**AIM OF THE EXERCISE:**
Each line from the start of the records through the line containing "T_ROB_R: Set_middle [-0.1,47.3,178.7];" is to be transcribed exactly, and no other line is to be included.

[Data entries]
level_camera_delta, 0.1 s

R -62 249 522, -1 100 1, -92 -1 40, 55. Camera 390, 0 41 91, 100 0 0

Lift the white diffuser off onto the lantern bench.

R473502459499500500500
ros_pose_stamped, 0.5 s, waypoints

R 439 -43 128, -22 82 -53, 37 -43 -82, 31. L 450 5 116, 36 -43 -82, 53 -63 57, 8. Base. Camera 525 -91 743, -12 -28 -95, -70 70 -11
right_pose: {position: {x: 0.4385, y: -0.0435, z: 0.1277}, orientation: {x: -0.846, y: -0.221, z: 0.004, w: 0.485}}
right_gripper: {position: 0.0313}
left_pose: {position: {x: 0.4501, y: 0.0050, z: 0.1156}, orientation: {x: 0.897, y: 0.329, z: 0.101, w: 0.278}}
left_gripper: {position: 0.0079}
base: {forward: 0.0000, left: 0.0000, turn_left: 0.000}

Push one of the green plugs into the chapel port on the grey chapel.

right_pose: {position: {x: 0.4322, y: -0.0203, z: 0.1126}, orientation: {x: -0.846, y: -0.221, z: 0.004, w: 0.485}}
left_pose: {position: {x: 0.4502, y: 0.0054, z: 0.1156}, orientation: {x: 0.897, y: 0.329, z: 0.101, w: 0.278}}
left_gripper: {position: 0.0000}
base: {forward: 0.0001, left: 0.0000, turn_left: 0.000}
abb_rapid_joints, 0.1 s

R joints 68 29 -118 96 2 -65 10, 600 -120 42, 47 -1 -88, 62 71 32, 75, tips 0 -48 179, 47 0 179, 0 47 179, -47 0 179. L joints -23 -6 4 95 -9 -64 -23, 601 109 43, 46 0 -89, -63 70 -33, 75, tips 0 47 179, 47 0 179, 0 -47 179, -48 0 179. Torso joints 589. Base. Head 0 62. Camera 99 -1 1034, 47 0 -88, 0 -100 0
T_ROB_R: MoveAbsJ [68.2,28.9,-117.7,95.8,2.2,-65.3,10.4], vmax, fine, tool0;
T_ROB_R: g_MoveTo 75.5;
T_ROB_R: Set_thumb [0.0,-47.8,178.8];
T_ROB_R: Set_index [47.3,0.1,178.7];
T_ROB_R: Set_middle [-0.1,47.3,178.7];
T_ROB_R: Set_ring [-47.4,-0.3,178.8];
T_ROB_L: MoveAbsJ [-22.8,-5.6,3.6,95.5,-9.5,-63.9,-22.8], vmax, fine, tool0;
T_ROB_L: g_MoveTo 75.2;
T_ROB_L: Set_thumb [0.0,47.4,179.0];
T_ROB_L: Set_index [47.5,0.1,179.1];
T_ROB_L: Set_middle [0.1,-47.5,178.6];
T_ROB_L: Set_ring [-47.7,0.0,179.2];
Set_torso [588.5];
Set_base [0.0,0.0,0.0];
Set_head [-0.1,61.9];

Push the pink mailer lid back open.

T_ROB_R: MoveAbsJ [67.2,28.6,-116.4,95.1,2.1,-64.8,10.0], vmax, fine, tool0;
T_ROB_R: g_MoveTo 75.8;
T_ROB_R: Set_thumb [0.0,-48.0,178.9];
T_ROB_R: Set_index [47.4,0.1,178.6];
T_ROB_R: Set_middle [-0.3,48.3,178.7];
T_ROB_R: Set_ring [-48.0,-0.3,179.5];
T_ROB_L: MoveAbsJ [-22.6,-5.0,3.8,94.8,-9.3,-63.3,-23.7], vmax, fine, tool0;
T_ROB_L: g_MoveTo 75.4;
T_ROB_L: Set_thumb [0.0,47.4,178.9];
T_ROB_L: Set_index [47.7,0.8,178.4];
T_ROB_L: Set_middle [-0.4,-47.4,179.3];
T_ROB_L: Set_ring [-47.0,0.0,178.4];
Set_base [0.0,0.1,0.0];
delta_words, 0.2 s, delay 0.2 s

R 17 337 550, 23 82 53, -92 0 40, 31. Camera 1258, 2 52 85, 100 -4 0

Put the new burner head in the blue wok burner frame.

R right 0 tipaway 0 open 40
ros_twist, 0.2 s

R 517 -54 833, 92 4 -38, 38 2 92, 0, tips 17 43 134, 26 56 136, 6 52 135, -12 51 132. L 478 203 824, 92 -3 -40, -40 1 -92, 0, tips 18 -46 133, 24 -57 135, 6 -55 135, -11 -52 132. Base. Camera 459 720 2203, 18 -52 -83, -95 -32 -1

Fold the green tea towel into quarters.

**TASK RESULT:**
level_camera_delta, 0.1 s

R -62 249 522, -1 100 1, -92 -1 40, 55. Camera 390, 0 41 91, 100 0 0

Lift the white diffuser off onto the lantern bench.

R473502459499500500500
ros_pose_stamped, 0.5 s, waypoints

R 439 -43 128, -22 82 -53, 37 -43 -82, 31. L 450 5 116, 36 -43 -82, 53 -63 57, 8. Base. Camera 525 -91 743, -12 -28 -95, -70 70 -11
right_pose: {position: {x: 0.4385, y: -0.0435, z: 0.1277}, orientation: {x: -0.846, y: -0.221, z: 0.004, w: 0.485}}
right_gripper: {position: 0.0313}
left_pose: {position: {x: 0.4501, y: 0.0050, z: 0.1156}, orientation: {x: 0.897, y: 0.329, z: 0.101, w: 0.278}}
left_gripper: {position: 0.0079}
base: {forward: 0.0000, left: 0.0000, turn_left: 0.000}

Push one of the green plugs into the chapel port on the grey chapel.

right_pose: {position: {x: 0.4322, y: -0.0203, z: 0.1126}, orientation: {x: -0.846, y: -0.221, z: 0.004, w: 0.485}}
left_pose: {position: {x: 0.4502, y: 0.0054, z: 0.1156}, orientation: {x: 0.897, y: 0.329, z: 0.101, w: 0.278}}
left_gripper: {position: 0.0000}
base: {forward: 0.0001, left: 0.0000, turn_left: 0.000}
abb_rapid_joints, 0.1 s

R joints 68 29 -118 96 2 -65 10, 600 -120 42, 47 -1 -88, 62 71 32, 75, tips 0 -48 179, 47 0 179, 0 47 179, -47 0 179. L joints -23 -6 4 95 -9 -64 -23, 601 109 43, 46 0 -89, -63 70 -33, 75, tips 0 47 179, 47 0 179, 0 -47 179, -48 0 179. Torso joints 589. Base. Head 0 62. Camera 99 -1 1034, 47 0 -88, 0 -100 0
T_ROB_R: MoveAbsJ [68.2,28.9,-117.7,95.8,2.2,-65.3,10.4], vmax, fine, tool0;
T_ROB_R: g_MoveTo 75.5;
T_ROB_R: Set_thumb [0.0,-47.8,178.8];
T_ROB_R: Set_index [47.3,0.1,178.7];
T_ROB_R: Set_middle [-0.1,47.3,178.7];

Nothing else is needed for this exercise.